JIANG YuHang, LUO Yong, NIU HeCai, GUO ShuangLong, LI NingBo. 2013. Study on fluid inclusions from the Luojiahe copper deposit in Zhongtiaoshan region. Acta Petrologica Sinica, 29(7): 2583-2592.
Citation: JIANG YuHang, LUO Yong, NIU HeCai, GUO ShuangLong, LI NingBo. 2013. Study on fluid inclusions from the Luojiahe copper deposit in Zhongtiaoshan region. Acta Petrologica Sinica, 29(7): 2583-2592.

中条山落家河铜矿流体包裹体初步研究

  • 基金项目:

    本文受国家973项目(2012CB416603)资助.

详细信息
    作者简介:

    姜玉航,男,1987年生,硕士生,地球化学专业,E-mail: jiangyuhang@gig.ac.cn

    通讯作者: 牛贺才,男,研究员,地球化学专业,E-mail: niuhc@gig.ac.cn
  • 中图分类号: P618.41

Study on fluid inclusions from the Luojiahe copper deposit in Zhongtiaoshan region

More Information
  • 落家河铜矿位于中条裂谷东南部的构造-剥蚀天窗内,矿体赋存于中元古界西阳河群安山岩覆盖区下部的宋家山组沉积-火山变质岩系中。
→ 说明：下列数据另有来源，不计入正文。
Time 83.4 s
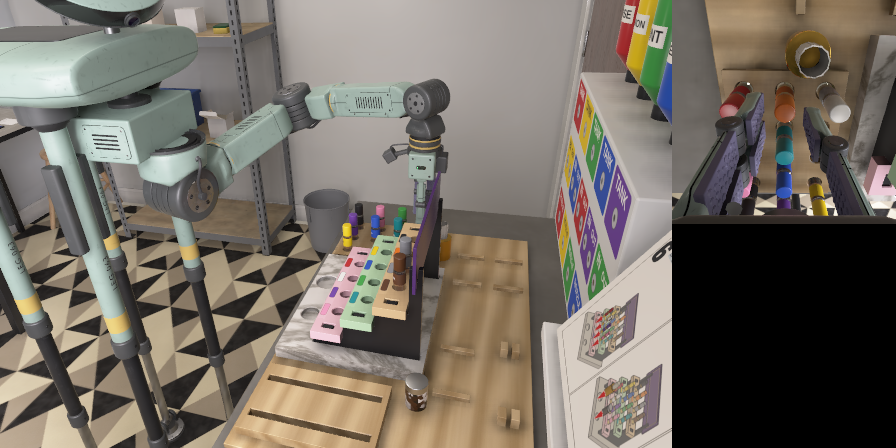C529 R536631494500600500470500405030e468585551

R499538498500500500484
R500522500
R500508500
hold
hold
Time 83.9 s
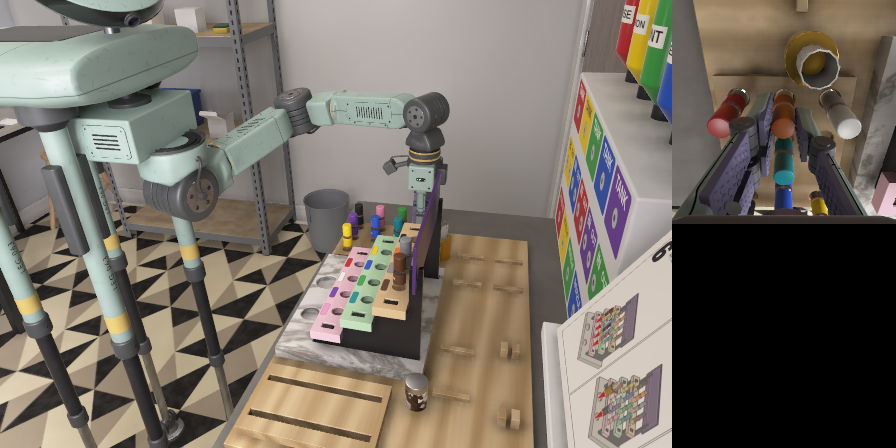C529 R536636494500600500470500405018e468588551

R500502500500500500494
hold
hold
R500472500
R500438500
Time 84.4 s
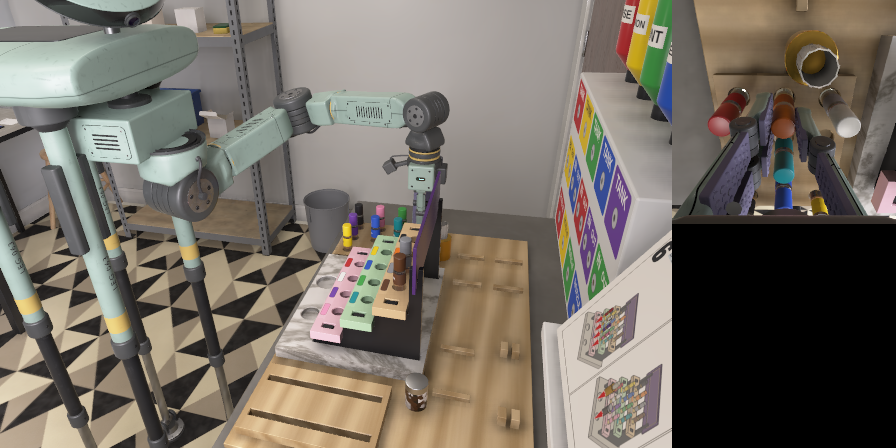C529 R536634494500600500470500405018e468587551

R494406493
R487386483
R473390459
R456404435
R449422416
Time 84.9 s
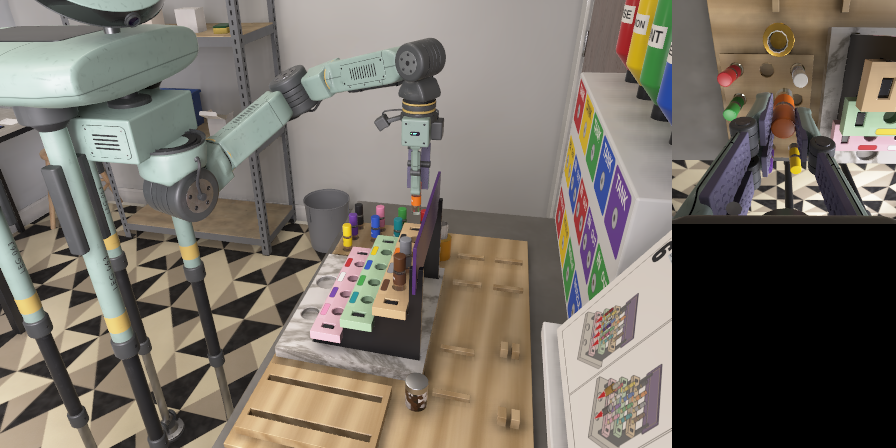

本文重点研究了不同空间位置与矿体共生的石英脉中的流体包裹体,以探讨落家河铜矿的成矿流体特征和成矿机制。系统的包裹体岩相学观察表明,落家河铜矿床流体包裹体类型按相态主要分为纯气相包裹体(Ⅰ型)、纯液相包裹体(Ⅱ型)、富气相的气液两相包裹体(Ⅲ型)、富液相的气液两相包裹体(Ⅳ型)和含子矿物多相包裹体(Ⅴ型)五种类型。矿体上部石英脉中主要为Ⅱ型和Ⅳ型包裹体,矿体下部石英脉中主要为Ⅴ型和Ⅰ型包裹体,且两种包裹体紧密共存,体现了沸腾包裹体组合的特征。显微测温结果显示,原生的富液相气液两相包裹体(IVa型)具有CaCl2-NaCl-H2O体系(IVa1型)和NaCl-H2O体系(IVa2型)两种流体体系,其均一温度分别为100~208℃和151~306℃,盐度为10.2%~20.4% NaCleqv和3.4%~15.1% NaCleqv,分别对应矿体上部和下部石英脉,显示出热卤水和岩浆热液两种不同的流体来源。Ⅴ型包裹体的均一温度为175~300℃,盐度达30.7%~38.2% NaCleqv。研究结果显示,热卤水和岩浆热液的流体作用机制有所不同,前者是古海水在花岗岩侵入体的驱动下形成对流循环并从火山岩中萃取金属元素形成的含矿热卤水。热卤水在沿断裂通道上升过程中由于降温、减压使成矿物质沉淀;后者主要是从岩浆中分离出的中温中盐度流体,它在到达断裂通道时由于压力骤降发生流体沸腾作用,并产生矿质沉淀。激光拉曼探针分析显示,流体包裹体气相成分主要是水,含有少量CO2。结合矿床形成的构造背景、热液通道、驱动机制和成矿流体特征,作者认为落家河铜矿可能是一个前寒武纪海相火山成因块状硫化物矿床。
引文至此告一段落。